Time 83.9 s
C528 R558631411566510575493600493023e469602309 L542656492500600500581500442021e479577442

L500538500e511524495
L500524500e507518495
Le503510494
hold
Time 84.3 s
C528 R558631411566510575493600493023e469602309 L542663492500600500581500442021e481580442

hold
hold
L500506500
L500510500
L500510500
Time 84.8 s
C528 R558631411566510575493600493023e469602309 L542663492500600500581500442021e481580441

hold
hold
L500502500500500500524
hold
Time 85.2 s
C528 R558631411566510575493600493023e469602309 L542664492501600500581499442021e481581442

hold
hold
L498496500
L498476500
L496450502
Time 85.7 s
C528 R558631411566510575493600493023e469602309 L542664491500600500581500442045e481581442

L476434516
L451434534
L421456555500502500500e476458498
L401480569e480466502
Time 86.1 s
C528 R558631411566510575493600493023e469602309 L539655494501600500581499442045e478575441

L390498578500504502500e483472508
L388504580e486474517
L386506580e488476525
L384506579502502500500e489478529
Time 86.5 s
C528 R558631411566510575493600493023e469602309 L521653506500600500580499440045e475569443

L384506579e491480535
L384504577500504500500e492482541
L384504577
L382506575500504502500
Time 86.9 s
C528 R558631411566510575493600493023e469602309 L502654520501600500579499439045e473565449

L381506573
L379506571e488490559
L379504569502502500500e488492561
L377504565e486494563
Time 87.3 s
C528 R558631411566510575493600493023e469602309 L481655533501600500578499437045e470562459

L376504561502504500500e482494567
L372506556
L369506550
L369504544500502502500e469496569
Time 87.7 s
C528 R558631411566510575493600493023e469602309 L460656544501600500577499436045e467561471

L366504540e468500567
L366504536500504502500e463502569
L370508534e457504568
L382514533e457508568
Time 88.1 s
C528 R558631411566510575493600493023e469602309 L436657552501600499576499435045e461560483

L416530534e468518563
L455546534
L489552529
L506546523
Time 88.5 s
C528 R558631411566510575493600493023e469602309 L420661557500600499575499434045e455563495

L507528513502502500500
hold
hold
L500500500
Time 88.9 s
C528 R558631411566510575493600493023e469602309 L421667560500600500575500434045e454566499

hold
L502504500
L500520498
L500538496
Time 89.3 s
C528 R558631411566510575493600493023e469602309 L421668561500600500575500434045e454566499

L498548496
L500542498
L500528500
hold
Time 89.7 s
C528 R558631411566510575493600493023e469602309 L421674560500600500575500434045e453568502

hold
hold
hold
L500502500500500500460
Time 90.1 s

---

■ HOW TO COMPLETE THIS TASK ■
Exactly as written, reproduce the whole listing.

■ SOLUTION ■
Time 83.9 s
C528 R558631411566510575493600493023e469602309 L542656492500600500581500442021e479577442

L500538500e511524495
L500524500e507518495
Le503510494
hold
Time 84.3 s
C528 R558631411566510575493600493023e469602309 L542663492500600500581500442021e481580442

hold
hold
L500506500
L500510500
L500510500
Time 84.8 s
C528 R558631411566510575493600493023e469602309 L542663492500600500581500442021e481580441

hold
hold
L500502500500500500524
hold
Time 85.2 s
C528 R558631411566510575493600493023e469602309 L542664492501600500581499442021e481581442

hold
hold
L498496500
L498476500
L496450502
Time 85.7 s
C528 R558631411566510575493600493023e469602309 L542664491500600500581500442045e481581442

L476434516
L451434534
L421456555500502500500e476458498
L401480569e480466502
Time 86.1 s
C528 R558631411566510575493600493023e469602309 L539655494501600500581499442045e478575441

L390498578500504502500e483472508
L388504580e486474517
L386506580e488476525
L384506579502502500500e489478529
Time 86.5 s
C528 R558631411566510575493600493023e469602309 L521653506500600500580499440045e475569443

L384506579e491480535
L384504577500504500500e492482541
L384504577
L382506575500504502500
Time 86.9 s
C528 R558631411566510575493600493023e469602309 L502654520501600500579499439045e473565449

L381506573
L379506571e488490559
L379504569502502500500e488492561
L377504565e486494563
Time 87.3 s
C528 R558631411566510575493600493023e469602309 L481655533501600500578499437045e470562459

L376504561502504500500e482494567
L372506556
L369506550
L369504544500502502500e469496569
Time 87.7 s
C528 R558631411566510575493600493023e469602309 L460656544501600500577499436045e467561471

L366504540e468500567
L366504536500504502500e463502569
L370508534e457504568
L382514533e457508568
Time 88.1 s
C528 R558631411566510575493600493023e469602309 L436657552501600499576499435045e461560483

L416530534e468518563
L455546534
L489552529
L506546523
Time 88.5 s
C528 R558631411566510575493600493023e469602309 L420661557500600499575499434045e455563495

L507528513502502500500
hold
hold
L500500500
Time 88.9 s
C528 R558631411566510575493600493023e469602309 L421667560500600500575500434045e454566499

hold
L502504500
L500520498
L500538496
Time 89.3 s
C528 R558631411566510575493600493023e469602309 L421668561500600500575500434045e454566499

L498548496
L500542498
L500528500
hold
Time 89.7 s
C528 R558631411566510575493600493023e469602309 L421674560500600500575500434045e453568502

hold
hold
hold
L500502500500500500460
Time 90.1 s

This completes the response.